11. The operating device according to claim 1, characterized in that a region of the circuit board surrounding the sensor unit is mechanically connected to the bottom side of the operating area such that a duct is formed for thermal decoupling in an overlap area between the bottom side of the operating area and the sensor unit.

12. The operating device according to claim 1, wherein the operating device has a housing surrounding the sensor assembly, wherein a housing lid of the housing forms the operating area.

13. An automatic climate control for a motor vehicle comprising: an operating device according to claim 1; and a control device for controlling the interior temperature in the passenger cabin depending on the interior temperature determined by the operating device.

14. A motor vehicle with an automatic climate control according to claim 13, wherein the operating device of the automatic climate control is disposed on the motor vehicle such that the top side of the operating area faces the passenger cabin and the sensor assembly is invisibly installed.

Description

[0030] There show:

[0031] FIG. 1 a schematic representation of an embodiment of a motor vehicle according to the invention;

[0032] FIG. 2 a schematic representation of an embodiment of an operating device according to the invention; and

[0033] FIG. 3 a schematic representation of a further embodiment of an operating device according to the invention.

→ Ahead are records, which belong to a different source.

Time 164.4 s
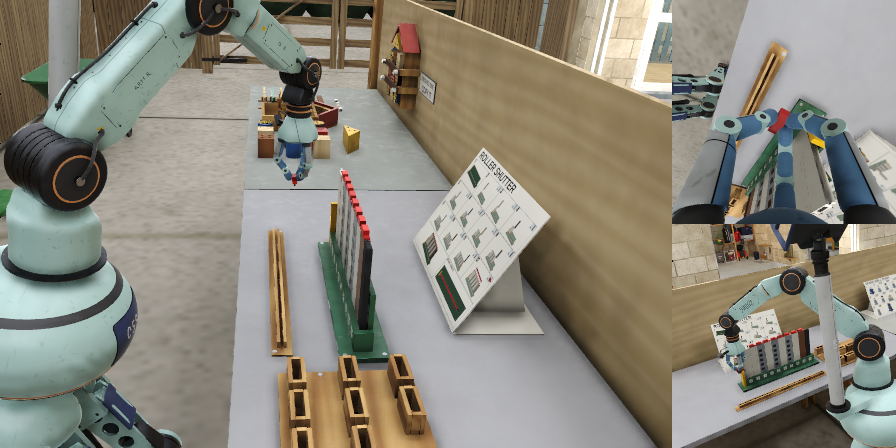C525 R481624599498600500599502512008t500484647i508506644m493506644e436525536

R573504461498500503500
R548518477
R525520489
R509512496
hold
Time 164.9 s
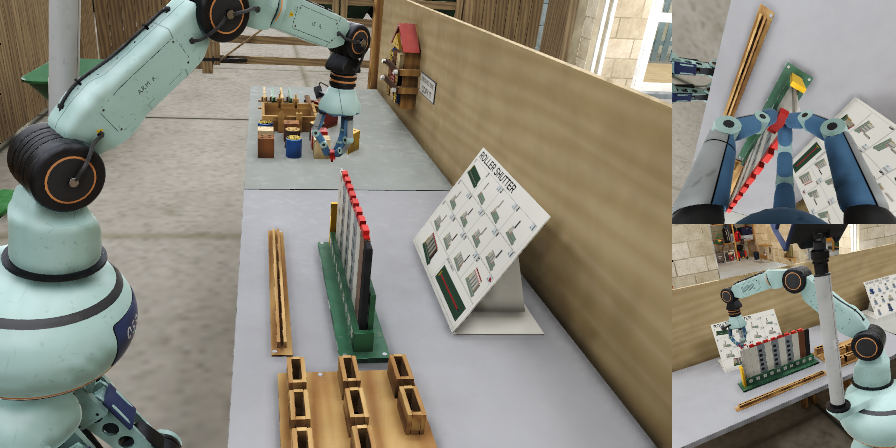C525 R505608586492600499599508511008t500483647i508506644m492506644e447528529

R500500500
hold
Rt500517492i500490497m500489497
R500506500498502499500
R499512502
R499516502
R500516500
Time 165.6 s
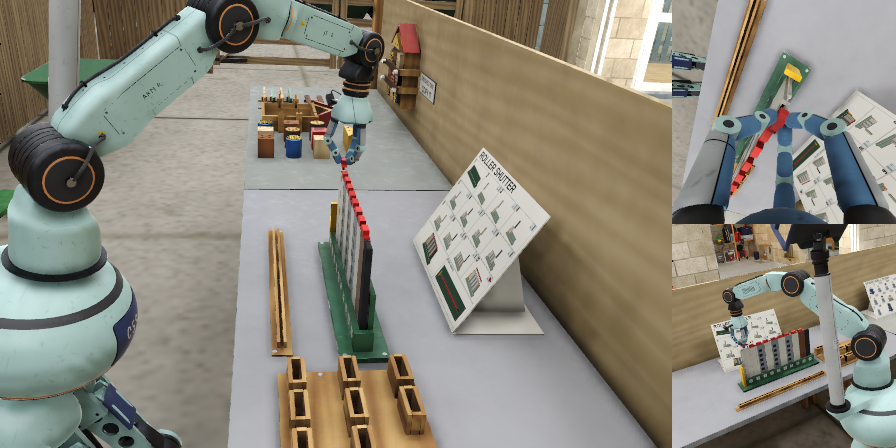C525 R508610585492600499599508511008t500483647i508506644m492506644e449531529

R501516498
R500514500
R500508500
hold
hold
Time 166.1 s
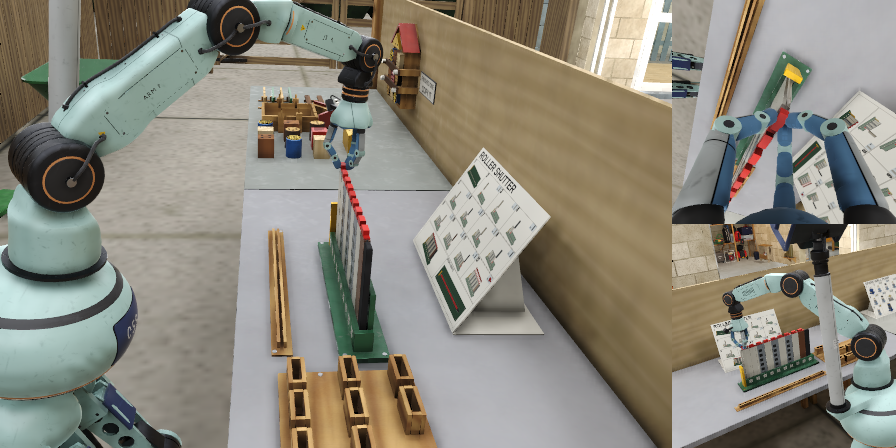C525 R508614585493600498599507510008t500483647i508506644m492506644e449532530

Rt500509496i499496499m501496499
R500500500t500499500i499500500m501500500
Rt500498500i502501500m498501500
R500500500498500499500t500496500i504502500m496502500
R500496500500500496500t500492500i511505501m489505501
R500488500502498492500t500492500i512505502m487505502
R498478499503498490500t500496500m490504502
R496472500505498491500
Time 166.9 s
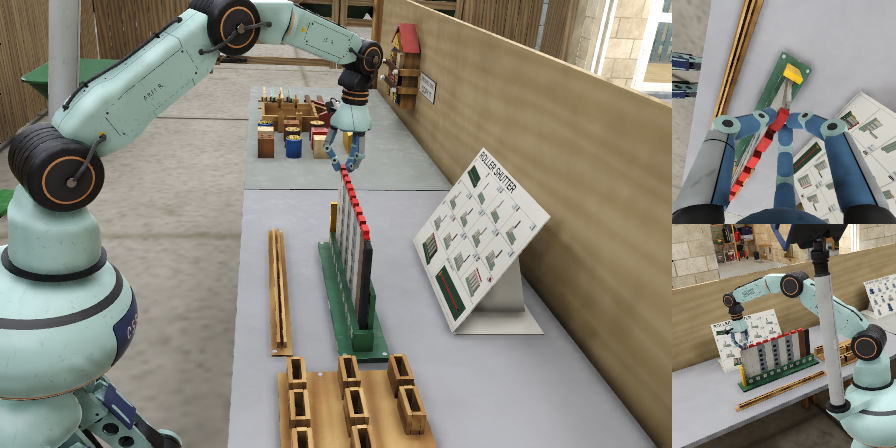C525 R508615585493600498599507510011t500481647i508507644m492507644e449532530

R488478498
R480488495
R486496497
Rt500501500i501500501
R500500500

[0034] In the figures, identical as well as functionally identical elements are provided with the same reference characters.

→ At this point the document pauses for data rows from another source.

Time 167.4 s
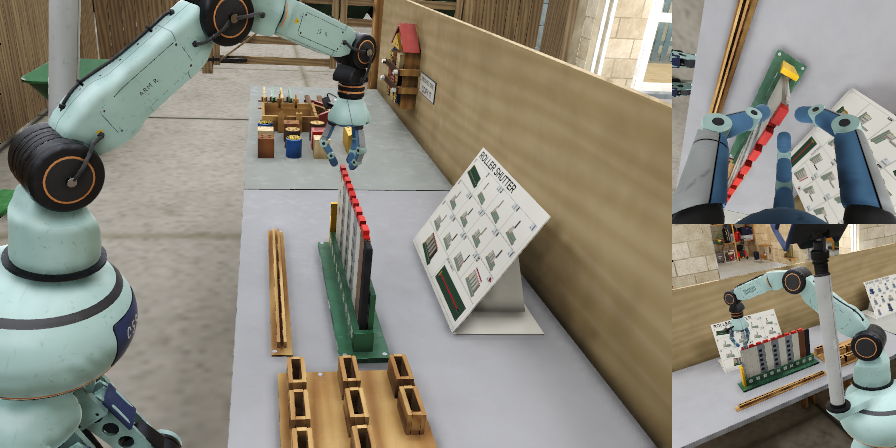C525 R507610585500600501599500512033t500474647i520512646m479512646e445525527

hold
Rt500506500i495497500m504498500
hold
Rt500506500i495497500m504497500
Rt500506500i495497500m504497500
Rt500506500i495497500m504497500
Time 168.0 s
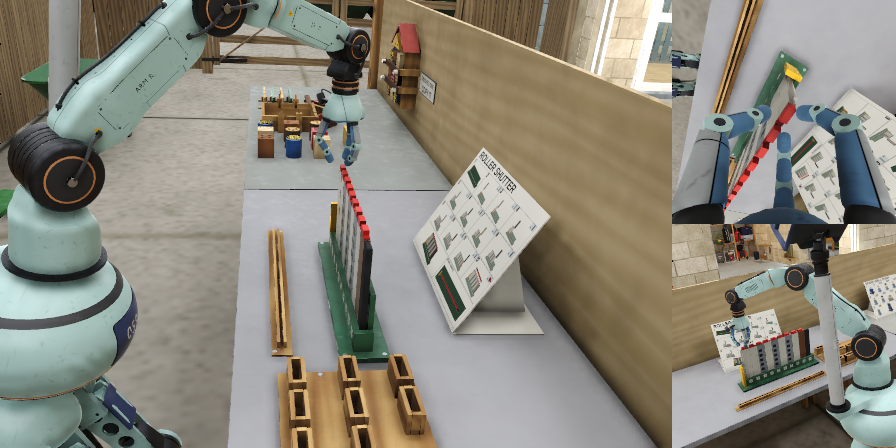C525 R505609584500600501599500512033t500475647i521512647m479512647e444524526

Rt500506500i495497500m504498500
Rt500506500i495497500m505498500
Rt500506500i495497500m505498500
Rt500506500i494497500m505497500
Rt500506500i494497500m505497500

[0035] FIG. 1 shows a motor vehicle 1 according to the present invention. In particular, the motor vehicle 1 is formed as a passenger car. The motor vehicle 1 includes an automatic climate control 2 with a control device 3. The control device 3 can for example be integrated in a vehicle-side control unit and serves for controlling an interior temperature in an interior or a passenger cabin 4 of the motor vehicle 1. Thereto, the automatic climate control 2 additionally has an operating device 5, which can for example be integrated in a dashboard 6 and/or a center console of the motor vehicle 1 not shown here. The operating device 5 serves for determining a current interior temperature in the passenger cabin 4 among other things. Thereto, the operating device 5 has a sensor assembly 7, which is disposed behind an operating area 8 of the operating device 5.

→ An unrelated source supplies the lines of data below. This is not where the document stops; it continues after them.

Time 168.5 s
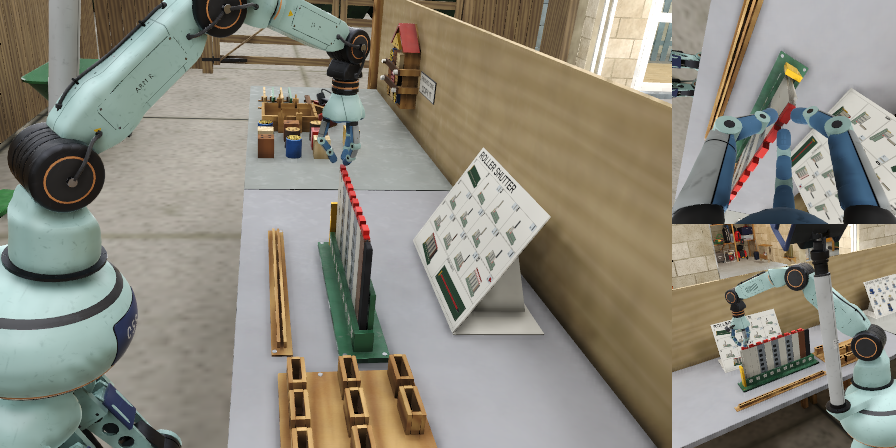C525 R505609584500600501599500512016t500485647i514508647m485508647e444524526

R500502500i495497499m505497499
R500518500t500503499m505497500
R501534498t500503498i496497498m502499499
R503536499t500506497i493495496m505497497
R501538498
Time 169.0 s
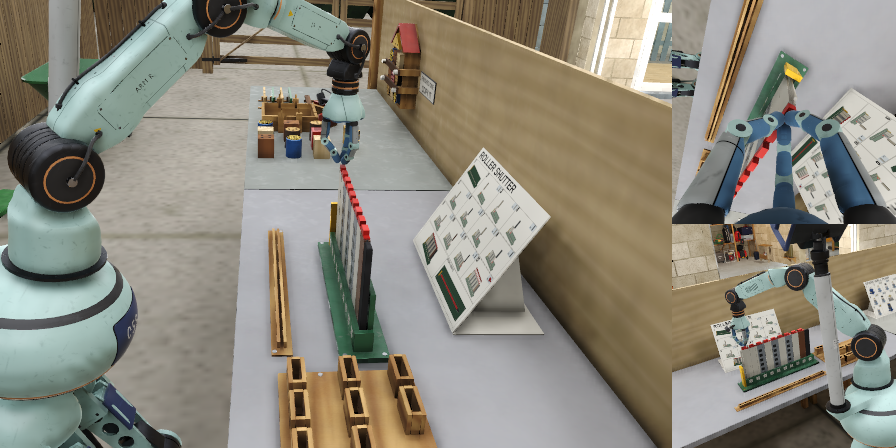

[0036] In an intended installation position of the operating device 5 in the passenger cabin 4, a top side 9 or front side of the operating area 8 faces the passenger cabin 4. Looking from the passenger cabin 4 towards the top side 9, the sensor assembly 7 is disposed below the operating area 8 and spaced from the operating area 8. Therein, the sensor assembly 7 can be integrated in a housing 10 of the operating device 5, wherein a housing lid of the housing 10 forms the operating area 8. In addition, the operating area 8 can have operating elements not shown here, by means of which a driver of the motor vehicle 1 can preset a desired temperature for the passenger cabin 4. Thereupon, the control device 3 can adjust the interior temperature to the desired temperature adjusted by the driver depending on the interior temperature acquired by the sensor assembly 7.

[0037] An embodiment of the operating device 5 is schematically shown in FIG. 2 in a cross-section. Therein, the sensor assembly 7 has a circuit board 11, on which a sensor unit 12 is disposed. The sensor unit 12 is disposed spaced from the operating area 8, wherein a bottom side 13 of the operating area 8 opposing the top side 9 faces the sensor unit 12. Here, the sensor unit 12 is disposed within a duct 14, wherein a region 15 surrounding the duct 14 mechanically connects the circuit board 11 as well as the operating area 8. The region 15 can for example be formed as a potting compound, by which a stability of the operating device 5 can be increased. By the duct 14, the operating area 8 can be thermally decoupled from the sensor unit 12. Along an extension direction of the operating area 8 and the circuit board 11, the duct has a width, which extends at least over an overlap area 16 between the sensor unit 12 and the operating area 8. The operating area 8 completely covers the sensor unit 12 in the overlap area 16. This in particular means that the operating area 8 is formed as a closed area without opening in the overlap area 16.

[0038] In addition, the sensor unit 12 has a first temperature sensor 17, by means of which a first surface temperature of a surface element 18 of the operating area 8 can be acquired within the overlap area 16 in contactless or non-contact manner. Since the operating area 8 is formed closed or without opening at least in the overlap area 16, by the first temperature sensor 17, it is not directly determined the interior temperature in the passenger cabin 4, but the first surface temperature. The interior temperature in the passenger cabin 4 is then derived from the first surface temperature for example by an evaluation unit not shown here, which can for example also be disposed on the circuit board 11. For example, the evaluation unit can set the first surface temperature as the interior temperature.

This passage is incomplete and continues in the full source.